Anthony Bourdain is quick to note that nobody drinks Singapore Slings in Singapore. This celebrity chef describes the people of the island country as a food-crazy culture, where all of the great food is found in the hawker stands and food courts and we couldn’t agree more. Singapore is all about great food originating from different cultural backgrounds, it is about the shopping experiences, social delights, places to visit and things to do. Home to almost five million people, this crowded city / country embraces Indians, Chinese, Malay and other Asian (and part British) communities into its fold.

The first thing that strikes you about Singapore is the Changi Airport. The arrival halls greet passengers with much friendly exuberance, which is rarely experienced at airports. An entity on its own, one can easily spend an entire day shopping and marveling at the beauty of its terminals. Other airports should model the systematic and swift disembarkation and immigration process experienced at Changi.

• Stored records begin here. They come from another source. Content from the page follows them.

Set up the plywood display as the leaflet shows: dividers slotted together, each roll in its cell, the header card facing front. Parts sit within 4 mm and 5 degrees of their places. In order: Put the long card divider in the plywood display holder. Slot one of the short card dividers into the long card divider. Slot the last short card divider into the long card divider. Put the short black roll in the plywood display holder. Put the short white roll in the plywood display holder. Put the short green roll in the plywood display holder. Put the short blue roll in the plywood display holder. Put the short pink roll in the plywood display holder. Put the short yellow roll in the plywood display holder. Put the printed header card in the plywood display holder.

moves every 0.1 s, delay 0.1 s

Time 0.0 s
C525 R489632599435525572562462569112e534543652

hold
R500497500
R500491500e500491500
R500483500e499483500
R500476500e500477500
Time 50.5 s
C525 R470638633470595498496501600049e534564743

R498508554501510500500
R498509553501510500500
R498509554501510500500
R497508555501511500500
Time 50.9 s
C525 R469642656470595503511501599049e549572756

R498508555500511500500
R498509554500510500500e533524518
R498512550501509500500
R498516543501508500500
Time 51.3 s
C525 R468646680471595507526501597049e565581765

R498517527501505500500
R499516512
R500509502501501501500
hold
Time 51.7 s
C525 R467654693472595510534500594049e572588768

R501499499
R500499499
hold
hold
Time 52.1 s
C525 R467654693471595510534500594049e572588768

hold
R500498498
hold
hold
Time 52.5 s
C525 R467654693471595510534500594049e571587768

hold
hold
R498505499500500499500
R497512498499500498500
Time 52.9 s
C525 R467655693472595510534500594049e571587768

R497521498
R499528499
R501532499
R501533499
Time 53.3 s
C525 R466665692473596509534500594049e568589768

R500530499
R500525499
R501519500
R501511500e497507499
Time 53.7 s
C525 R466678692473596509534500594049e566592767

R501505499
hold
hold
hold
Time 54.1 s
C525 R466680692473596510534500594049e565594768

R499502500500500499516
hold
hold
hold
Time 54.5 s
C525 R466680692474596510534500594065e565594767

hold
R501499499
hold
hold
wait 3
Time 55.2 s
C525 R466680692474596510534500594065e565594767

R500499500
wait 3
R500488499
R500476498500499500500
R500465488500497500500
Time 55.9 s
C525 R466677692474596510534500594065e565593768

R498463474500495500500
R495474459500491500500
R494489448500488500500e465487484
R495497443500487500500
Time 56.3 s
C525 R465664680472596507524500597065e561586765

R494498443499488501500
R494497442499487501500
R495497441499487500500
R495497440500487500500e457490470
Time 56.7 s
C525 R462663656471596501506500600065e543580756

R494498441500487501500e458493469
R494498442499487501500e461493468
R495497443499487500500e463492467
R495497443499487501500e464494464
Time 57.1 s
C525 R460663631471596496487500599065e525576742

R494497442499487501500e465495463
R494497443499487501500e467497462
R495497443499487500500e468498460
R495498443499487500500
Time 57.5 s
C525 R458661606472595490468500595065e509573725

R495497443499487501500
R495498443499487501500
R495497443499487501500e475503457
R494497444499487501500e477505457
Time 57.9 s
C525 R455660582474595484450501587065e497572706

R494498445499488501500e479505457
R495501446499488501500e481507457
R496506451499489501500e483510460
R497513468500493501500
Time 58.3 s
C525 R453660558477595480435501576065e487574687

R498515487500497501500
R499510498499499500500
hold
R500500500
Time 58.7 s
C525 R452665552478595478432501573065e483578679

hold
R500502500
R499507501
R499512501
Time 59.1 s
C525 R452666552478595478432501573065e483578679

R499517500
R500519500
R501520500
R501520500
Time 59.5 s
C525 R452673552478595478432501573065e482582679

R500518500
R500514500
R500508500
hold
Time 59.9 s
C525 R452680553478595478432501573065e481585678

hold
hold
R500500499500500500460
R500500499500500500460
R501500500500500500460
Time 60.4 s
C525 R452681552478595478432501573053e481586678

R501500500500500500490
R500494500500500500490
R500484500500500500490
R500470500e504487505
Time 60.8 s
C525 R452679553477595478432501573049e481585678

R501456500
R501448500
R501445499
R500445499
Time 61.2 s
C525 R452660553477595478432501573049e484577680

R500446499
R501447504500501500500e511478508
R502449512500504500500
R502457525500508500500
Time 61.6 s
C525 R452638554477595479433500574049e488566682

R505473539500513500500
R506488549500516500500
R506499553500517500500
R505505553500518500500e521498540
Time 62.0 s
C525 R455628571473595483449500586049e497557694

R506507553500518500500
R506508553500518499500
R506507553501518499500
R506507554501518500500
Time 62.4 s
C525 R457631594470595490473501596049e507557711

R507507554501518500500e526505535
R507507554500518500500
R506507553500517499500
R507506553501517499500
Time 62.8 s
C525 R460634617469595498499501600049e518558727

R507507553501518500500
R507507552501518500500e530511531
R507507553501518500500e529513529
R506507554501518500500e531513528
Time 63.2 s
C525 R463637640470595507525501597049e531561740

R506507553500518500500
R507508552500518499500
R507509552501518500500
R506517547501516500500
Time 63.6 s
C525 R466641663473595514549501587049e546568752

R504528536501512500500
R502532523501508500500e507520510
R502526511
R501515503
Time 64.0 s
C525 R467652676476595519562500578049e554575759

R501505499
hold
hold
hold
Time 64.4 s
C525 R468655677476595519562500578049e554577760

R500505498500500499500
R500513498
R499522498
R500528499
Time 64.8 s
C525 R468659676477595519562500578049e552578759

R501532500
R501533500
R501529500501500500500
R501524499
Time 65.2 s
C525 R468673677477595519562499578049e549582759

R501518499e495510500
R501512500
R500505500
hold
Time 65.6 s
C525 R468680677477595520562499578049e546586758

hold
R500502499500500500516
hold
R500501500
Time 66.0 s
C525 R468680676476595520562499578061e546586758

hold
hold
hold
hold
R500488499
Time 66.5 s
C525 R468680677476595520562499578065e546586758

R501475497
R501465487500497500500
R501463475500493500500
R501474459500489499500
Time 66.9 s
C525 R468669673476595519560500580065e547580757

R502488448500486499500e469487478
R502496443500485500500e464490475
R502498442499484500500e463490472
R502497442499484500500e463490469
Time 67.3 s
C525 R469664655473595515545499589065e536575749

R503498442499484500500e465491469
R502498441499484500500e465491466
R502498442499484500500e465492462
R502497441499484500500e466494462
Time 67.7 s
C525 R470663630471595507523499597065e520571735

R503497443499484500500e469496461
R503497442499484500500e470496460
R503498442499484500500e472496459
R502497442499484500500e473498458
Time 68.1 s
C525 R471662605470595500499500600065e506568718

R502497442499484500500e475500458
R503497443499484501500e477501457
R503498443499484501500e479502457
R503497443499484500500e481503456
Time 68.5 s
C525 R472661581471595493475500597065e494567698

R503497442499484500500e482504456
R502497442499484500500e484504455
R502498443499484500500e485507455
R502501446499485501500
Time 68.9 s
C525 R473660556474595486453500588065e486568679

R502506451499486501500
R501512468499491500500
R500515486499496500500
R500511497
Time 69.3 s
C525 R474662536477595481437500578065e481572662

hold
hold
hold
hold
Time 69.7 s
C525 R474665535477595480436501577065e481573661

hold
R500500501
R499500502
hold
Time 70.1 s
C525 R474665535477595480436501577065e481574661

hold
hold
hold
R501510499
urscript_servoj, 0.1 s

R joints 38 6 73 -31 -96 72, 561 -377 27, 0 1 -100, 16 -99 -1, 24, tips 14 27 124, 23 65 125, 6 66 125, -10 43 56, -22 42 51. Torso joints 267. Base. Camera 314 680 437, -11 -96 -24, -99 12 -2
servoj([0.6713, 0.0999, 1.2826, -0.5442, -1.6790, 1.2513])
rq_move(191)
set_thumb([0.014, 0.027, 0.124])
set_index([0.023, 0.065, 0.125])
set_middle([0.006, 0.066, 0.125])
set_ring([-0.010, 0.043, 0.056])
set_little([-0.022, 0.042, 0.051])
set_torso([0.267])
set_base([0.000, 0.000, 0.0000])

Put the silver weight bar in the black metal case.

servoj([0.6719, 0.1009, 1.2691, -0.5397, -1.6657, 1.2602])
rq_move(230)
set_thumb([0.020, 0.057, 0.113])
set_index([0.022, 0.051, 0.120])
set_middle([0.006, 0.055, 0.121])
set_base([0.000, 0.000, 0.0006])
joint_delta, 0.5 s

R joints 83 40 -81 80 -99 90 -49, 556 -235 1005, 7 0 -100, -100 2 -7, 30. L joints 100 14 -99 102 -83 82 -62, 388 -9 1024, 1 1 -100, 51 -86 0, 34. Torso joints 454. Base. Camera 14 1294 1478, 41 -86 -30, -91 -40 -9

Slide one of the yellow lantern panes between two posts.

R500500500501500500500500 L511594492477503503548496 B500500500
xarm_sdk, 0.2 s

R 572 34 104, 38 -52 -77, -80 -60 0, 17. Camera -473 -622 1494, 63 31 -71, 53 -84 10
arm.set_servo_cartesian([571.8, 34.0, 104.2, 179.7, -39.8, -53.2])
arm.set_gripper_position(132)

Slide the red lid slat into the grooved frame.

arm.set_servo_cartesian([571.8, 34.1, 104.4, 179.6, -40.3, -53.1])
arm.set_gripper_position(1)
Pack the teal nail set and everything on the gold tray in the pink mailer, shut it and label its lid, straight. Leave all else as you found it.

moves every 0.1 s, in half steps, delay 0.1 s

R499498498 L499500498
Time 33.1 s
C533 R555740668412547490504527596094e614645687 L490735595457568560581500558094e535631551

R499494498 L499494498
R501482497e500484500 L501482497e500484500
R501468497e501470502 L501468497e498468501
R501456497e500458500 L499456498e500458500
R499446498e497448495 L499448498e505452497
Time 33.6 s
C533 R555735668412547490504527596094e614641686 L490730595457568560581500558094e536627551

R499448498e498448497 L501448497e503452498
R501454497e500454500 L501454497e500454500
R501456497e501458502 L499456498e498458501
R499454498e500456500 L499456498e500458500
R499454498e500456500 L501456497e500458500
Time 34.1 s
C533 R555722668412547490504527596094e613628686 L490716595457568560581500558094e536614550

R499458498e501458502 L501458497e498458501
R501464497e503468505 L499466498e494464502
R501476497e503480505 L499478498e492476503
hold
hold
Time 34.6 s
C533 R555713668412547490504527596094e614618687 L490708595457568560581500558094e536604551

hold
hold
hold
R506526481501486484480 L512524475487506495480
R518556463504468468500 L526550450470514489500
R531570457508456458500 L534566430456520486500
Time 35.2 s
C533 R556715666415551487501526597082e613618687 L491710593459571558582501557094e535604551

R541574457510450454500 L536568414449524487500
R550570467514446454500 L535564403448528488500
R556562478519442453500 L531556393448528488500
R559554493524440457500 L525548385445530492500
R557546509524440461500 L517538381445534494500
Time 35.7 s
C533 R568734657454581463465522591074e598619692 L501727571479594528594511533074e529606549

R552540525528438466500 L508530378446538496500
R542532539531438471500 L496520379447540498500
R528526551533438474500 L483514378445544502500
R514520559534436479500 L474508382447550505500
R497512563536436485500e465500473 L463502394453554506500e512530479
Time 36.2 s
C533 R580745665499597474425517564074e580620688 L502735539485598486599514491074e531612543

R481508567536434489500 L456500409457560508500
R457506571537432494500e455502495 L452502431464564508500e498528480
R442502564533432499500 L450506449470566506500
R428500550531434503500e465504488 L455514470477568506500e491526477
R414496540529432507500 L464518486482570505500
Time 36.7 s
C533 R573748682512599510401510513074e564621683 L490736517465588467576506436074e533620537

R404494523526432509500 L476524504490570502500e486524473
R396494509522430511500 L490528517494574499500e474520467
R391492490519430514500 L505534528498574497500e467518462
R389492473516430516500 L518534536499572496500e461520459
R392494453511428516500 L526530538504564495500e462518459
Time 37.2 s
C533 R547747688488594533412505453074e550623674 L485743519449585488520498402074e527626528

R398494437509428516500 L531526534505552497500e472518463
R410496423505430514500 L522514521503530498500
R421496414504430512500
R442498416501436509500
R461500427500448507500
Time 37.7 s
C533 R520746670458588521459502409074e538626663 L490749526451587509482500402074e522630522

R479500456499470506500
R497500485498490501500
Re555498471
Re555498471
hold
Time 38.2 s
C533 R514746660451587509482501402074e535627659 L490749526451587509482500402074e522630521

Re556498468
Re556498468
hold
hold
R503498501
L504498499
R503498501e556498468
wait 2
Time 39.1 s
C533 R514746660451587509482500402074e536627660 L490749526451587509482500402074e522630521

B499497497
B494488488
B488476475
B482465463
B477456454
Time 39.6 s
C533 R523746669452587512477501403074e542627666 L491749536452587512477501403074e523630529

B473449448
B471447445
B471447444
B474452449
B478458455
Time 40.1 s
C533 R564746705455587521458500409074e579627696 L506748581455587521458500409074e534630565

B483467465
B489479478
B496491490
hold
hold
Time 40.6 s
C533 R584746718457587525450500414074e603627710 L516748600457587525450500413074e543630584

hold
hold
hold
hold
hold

Well connected with the MRT – the Mass Rapid Transport system – it’s easier to get into the city via a cab because they are not too expensive. Getting around is easy and getting lost is easy too. Not in the literal sense, but its easy to forget where you are and what you set out to do, thanks to vibrant energy of this city. As is with most places, there is tons of stuff to do in Singapore too, however today we are going to touch upon the five key areas to visit.

Marina Bay

Let’s kick off with the Marina Bay Area. The towering Marina Bay Sands Hotel dominates the waterfront and is the world’s most expensive building. It occupies prime location and is home to a huge casino, shopping mall and more. With the sole purpose of wooing tourists, the hotel is Singapore’s delight and boasts of a beautiful infinity pool and Sands SkyPark. Although the pool is now restricted to hotel guests only, the Sands SkyPark is open to public for a fee. The open deck offers a 360-degree view of the city’s skyline and is designed in a unique boat shape, connecting the tree towers of the hotel.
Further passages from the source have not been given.